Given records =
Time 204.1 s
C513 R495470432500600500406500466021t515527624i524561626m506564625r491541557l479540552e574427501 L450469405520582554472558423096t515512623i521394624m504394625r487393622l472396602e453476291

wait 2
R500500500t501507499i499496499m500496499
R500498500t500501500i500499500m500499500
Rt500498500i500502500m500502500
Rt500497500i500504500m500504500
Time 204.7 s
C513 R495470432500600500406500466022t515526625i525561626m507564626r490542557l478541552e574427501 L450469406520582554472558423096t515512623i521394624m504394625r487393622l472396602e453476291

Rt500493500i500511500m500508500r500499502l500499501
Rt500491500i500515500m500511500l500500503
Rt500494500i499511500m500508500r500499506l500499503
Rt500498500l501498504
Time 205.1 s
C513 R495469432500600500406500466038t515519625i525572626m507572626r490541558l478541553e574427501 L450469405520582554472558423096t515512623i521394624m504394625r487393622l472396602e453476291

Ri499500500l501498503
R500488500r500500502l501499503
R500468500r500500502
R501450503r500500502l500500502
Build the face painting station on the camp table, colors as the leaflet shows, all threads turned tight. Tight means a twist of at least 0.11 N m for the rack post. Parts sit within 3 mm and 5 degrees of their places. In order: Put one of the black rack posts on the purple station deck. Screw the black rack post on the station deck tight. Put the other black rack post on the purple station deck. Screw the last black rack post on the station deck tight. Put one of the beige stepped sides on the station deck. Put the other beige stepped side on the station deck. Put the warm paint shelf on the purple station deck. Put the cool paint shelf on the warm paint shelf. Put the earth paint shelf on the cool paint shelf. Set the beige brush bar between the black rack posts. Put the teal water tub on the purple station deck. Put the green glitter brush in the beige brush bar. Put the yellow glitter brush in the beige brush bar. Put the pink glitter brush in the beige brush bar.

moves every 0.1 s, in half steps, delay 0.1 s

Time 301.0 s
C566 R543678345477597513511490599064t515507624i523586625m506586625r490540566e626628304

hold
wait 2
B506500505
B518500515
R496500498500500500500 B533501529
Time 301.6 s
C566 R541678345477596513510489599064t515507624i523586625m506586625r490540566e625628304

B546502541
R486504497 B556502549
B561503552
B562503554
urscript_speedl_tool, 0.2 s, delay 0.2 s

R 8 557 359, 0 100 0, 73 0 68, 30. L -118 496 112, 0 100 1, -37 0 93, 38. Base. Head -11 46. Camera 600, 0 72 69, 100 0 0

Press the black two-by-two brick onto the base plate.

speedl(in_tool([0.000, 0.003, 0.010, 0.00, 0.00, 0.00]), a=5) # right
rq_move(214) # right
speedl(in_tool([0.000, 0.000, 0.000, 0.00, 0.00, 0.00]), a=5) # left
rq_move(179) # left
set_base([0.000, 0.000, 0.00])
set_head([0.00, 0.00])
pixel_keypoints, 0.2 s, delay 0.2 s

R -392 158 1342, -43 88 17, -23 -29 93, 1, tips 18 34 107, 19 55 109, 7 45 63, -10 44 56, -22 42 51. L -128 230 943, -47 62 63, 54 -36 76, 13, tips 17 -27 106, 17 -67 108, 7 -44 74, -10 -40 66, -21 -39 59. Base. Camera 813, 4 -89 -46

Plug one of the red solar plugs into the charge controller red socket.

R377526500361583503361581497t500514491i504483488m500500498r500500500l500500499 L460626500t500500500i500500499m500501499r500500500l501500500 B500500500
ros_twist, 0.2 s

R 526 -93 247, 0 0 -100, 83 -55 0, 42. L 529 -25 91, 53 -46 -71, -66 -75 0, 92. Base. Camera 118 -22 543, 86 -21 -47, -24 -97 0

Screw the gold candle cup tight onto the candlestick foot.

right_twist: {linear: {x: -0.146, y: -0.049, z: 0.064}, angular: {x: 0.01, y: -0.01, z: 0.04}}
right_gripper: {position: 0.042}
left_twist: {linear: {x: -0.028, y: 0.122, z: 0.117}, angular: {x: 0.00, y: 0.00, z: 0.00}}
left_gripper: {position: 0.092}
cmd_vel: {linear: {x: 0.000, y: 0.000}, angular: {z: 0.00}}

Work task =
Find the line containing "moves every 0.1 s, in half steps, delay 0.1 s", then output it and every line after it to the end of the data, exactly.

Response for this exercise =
moves every 0.1 s, in half steps, delay 0.1 s

Time 301.0 s
C566 R543678345477597513511490599064t515507624i523586625m506586625r490540566e626628304

hold
wait 2
B506500505
B518500515
R496500498500500500500 B533501529
Time 301.6 s
C566 R541678345477596513510489599064t515507624i523586625m506586625r490540566e625628304

B546502541
R486504497 B556502549
B561503552
B562503554
urscript_speedl_tool, 0.2 s, delay 0.2 s

R 8 557 359, 0 100 0, 73 0 68, 30. L -118 496 112, 0 100 1, -37 0 93, 38. Base. Head -11 46. Camera 600, 0 72 69, 100 0 0

Press the black two-by-two brick onto the base plate.

speedl(in_tool([0.000, 0.003, 0.010, 0.00, 0.00, 0.00]), a=5) # right
rq_move(214) # right
speedl(in_tool([0.000, 0.000, 0.000, 0.00, 0.00, 0.00]), a=5) # left
rq_move(179) # left
set_base([0.000, 0.000, 0.00])
set_head([0.00, 0.00])
pixel_keypoints, 0.2 s, delay 0.2 s

R -392 158 1342, -43 88 17, -23 -29 93, 1, tips 18 34 107, 19 55 109, 7 45 63, -10 44 56, -22 42 51. L -128 230 943, -47 62 63, 54 -36 76, 13, tips 17 -27 106, 17 -67 108, 7 -44 74, -10 -40 66, -21 -39 59. Base. Camera 813, 4 -89 -46

Plug one of the red solar plugs into the charge controller red socket.

R377526500361583503361581497t500514491i504483488m500500498r500500500l500500499 L460626500t500500500i500500499m500501499r500500500l501500500 B500500500
ros_twist, 0.2 s

R 526 -93 247, 0 0 -100, 83 -55 0, 42. L 529 -25 91, 53 -46 -71, -66 -75 0, 92. Base. Camera 118 -22 543, 86 -21 -47, -24 -97 0

Screw the gold candle cup tight onto the candlestick foot.

right_twist: {linear: {x: -0.146, y: -0.049, z: 0.064}, angular: {x: 0.01, y: -0.01, z: 0.04}}
right_gripper: {position: 0.042}
left_twist: {linear: {x: -0.028, y: 0.122, z: 0.117}, angular: {x: 0.00, y: 0.00, z: 0.00}}
left_gripper: {position: 0.092}
cmd_vel: {linear: {x: 0.000, y: 0.000}, angular: {z: 0.00}}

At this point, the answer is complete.